I defined the management group structure in TypeScript in managementGroups.ts
:
export type ManagementGroupDefinition = {
name: string
parent?: string
children?: ManagementGroupDefinition[]
}
export const managementGroups: ManagementGroupDefinition = {
name: "Pseudo Root Group",
parent: "/providers/Microsoft.Management/managementGroups/<my tenant id>",
children: [
{
name: "Contoso",
children: [
{
name: "Platform",
children: [
{
name: "Identity"
},
{
name: "Management"
},
{
name: "Connectivity"
}
]
},
{
name: "Landing Zones",
children: [
{
name: "SAP"
},
{
name: "Corp"
},
{
name: "Online"
}
]
},
{
name: "Decommissioned"
},
{
name: "Sandbox"
}
]
}
]
}
You could define the structure in YAML as before, but for simplicity I defined it as TypeScript. One thing to note is that I have not included the id
field in this structure.

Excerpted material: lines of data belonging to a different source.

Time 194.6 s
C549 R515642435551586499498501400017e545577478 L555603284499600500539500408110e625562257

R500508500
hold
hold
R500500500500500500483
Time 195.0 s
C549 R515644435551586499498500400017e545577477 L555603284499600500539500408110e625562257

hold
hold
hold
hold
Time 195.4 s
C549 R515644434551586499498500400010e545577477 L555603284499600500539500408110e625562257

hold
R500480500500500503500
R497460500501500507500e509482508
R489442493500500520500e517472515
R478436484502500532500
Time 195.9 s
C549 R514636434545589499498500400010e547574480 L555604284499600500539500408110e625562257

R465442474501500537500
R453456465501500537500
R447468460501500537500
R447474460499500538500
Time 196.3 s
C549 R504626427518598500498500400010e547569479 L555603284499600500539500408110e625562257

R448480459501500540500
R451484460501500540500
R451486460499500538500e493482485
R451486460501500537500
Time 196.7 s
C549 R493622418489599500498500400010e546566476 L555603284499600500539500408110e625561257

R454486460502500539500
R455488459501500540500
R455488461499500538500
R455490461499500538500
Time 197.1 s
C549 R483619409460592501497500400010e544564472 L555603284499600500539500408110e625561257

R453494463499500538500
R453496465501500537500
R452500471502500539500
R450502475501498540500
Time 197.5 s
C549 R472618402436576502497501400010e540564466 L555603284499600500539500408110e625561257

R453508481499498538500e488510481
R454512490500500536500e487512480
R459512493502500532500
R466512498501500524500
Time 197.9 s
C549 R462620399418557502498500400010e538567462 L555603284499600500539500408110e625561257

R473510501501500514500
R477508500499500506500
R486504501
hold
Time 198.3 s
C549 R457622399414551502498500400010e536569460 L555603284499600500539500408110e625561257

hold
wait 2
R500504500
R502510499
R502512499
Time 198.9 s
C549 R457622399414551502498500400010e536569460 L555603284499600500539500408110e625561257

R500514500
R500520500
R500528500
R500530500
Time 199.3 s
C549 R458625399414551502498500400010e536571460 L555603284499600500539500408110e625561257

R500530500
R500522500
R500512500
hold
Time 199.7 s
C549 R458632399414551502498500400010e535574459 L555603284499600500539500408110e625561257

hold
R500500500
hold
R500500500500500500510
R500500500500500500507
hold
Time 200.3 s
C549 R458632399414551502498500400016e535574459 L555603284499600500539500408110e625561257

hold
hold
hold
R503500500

This is because Terraform does not allow me to define a custom id for my management groups. This is unfortunately not ideal, but I’ll let it slide for now. Another thing to note is that I have included a parent
field in the root management group. The parent is my actual tenant root group, but I decided to create a pseudo root group instead of working directly in the actual root group.
Next I have my CDKTF application in main.ts
:
import { Construct } from "constructs";
import { App, TerraformStack } from "cdktf";
import { AzurermProvider } from "@cdktf/provider-azurerm/lib/provider"
import { ManagementGroup } from "@cdktf/provider-azurerm/lib/management-group"
import { managementGroups, ManagementGroupDefinition } from "./managementGroups"
class Stack extends TerraformStack {
constructor(scope: Construct, id: string) {
super(scope, id);
new AzurermProvider(this, "azurerm", {
features: {}
})
this.makeLayer(managementGroups)
}
makeLayer(config: ManagementGroupDefinition) {
const parent = new ManagementGroup(this, config.name, {
displayName: config.name,
parentManagementGroupId: config.parent ?? undefined
})
config.children?.forEach( (child) => {
this.makeLayer({ ...child, parent: parent.id })
})
}
}
const app = new App();
new Stack(app, "cdktf");
app.synth();
The magic happens in the makeLayer
method of my Stack
class. This is where I create a new ManagementGroup
with a given displayName
and an optional parentManagementGroupId
. Next I loop over each child to this management group and once again call makeLayer
, and here we have the recursion!
CDKTF constructs a valid Terraform template from this main.ts
file. No need for infinite recursive module calls because CDKTF knows the recursive loop has an end.
To be honest, the resulting Terraform configuration does not actually use modules. So the result is not a “solution” to the recursion problem. What CDKTF does here is generate a single configuration with all my management groups defined, it does not introduce a module and make recursive calls to it.
Summary#
Currently neither Azure Bicep or HashiCorp Terraform supports recursive module calls out of the box. This is one use-case where an imperative approach to infrastructure-as-code wins. I am still not convinced the imperative approach is worth it in the long run, I prefer the clarity of the declarative approach.
Of course there is the middle ground, you could use an imperative approach to generate a declarative template which you can then deploy. And this is what happens under the hood with CDKTF anyway.
As with everything else it depends on what you want to do. So far in my career this was the first time I tried to do something in a declarative way that was just not supported.
Oh and by the way, I know one could argue for that I am trying to write imperative code using a declarative language when I do recursive module calls - but that is another discussion.